Lesson 5 of Income Tax Planning: Entities Flashcards
Introduction!
One of the most important decisions new business owners have to make is?
The most common legal forms of business used in the USA
The selection process includes consideration of the following factors:
One of the most important decisions new business owners have to make is?
The selection of the entity type used for conducting business activites of the enterprise.
Most Common Forms of Business Entity Types in the USA are:
A Sole Proprietorship
A Partnership
A Limited Liability Partnership (LLP)
A Corporation
A Limited Liability Company (LLC)
Selection Process Includes Consideration of the Following Factors
Ease and Cost of Formation
Complexity of Management and Governance
Transferability and Dissolution
Liability Protection for Owners’ Personal Assets
Reporting Requirements and Taxation
Ease and Cost of Formation
Entities are almost always formed under state law. The state dictates the requirements for formation and the formalities that must be followed to maintain the entity’s legal status.

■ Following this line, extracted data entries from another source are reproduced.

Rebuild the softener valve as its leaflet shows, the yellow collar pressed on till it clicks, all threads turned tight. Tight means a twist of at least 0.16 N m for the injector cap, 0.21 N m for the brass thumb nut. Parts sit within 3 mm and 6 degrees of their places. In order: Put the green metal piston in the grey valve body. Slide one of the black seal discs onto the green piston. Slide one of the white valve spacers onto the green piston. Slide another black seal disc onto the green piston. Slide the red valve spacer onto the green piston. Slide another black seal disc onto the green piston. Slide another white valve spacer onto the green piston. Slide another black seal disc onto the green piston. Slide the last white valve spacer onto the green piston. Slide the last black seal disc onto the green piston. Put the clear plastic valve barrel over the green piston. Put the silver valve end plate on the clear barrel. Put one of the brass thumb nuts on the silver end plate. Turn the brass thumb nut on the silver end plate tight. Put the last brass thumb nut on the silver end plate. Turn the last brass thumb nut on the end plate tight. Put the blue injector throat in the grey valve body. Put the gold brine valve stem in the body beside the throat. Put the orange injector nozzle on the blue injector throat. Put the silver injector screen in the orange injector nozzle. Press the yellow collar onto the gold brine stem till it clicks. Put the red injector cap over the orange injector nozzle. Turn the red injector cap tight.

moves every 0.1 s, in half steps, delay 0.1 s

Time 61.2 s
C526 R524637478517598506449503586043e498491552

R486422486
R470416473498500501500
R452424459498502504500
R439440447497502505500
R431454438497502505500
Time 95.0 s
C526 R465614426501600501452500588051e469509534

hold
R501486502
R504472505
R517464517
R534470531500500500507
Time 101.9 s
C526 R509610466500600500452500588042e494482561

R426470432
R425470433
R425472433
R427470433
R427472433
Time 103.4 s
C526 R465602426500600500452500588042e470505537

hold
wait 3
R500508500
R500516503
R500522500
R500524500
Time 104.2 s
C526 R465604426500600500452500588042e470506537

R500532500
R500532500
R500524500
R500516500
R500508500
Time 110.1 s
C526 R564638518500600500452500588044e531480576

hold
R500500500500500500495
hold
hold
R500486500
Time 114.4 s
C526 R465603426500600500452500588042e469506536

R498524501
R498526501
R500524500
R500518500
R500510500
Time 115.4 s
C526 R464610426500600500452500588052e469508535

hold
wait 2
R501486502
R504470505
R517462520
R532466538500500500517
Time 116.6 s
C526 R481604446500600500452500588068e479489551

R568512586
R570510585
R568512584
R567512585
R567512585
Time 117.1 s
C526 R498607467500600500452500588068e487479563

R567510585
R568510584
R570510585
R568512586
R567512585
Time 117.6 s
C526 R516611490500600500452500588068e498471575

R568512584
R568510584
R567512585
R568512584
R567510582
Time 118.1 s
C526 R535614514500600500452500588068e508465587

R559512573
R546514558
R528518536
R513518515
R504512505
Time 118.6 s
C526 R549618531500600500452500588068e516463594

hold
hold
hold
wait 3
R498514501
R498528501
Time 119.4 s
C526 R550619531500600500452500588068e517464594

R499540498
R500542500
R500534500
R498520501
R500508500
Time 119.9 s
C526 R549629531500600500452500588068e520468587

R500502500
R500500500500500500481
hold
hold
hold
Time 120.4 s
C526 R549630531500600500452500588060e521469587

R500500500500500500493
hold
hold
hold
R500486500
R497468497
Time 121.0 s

Proprietorships and general partnerships are less complex, inexpensive, and easy to form.
While the other entity types are more complex and more expensive to form.
Complexity of Management and Governance
The administrative requirements and formalities dictated by state law are the least burdensome for sole proprietorships and become more involved with the other entities.
Requirements can include:
-initial registration with the state,
-annual filing requirements
-state- imposed operational requirements that must be met to assure continuation of the entity’s legal status and the benefits that
the legal status brings.
Transferability and Dissolution
Transferability of an ownership interest is easiest with a proprietorship and becomes increasingly more difficult as we move along a spectrum of business entities to the C corporation.
Partnerships, limited partnerships, LLPs, FLPs, LLCs, S corporations, and smaller C corporations generally have limited or restricted transferability rights.
Unlike other business forms, proprietorships can be dissolved at the election of the owner and do not require formal steps for dissolution.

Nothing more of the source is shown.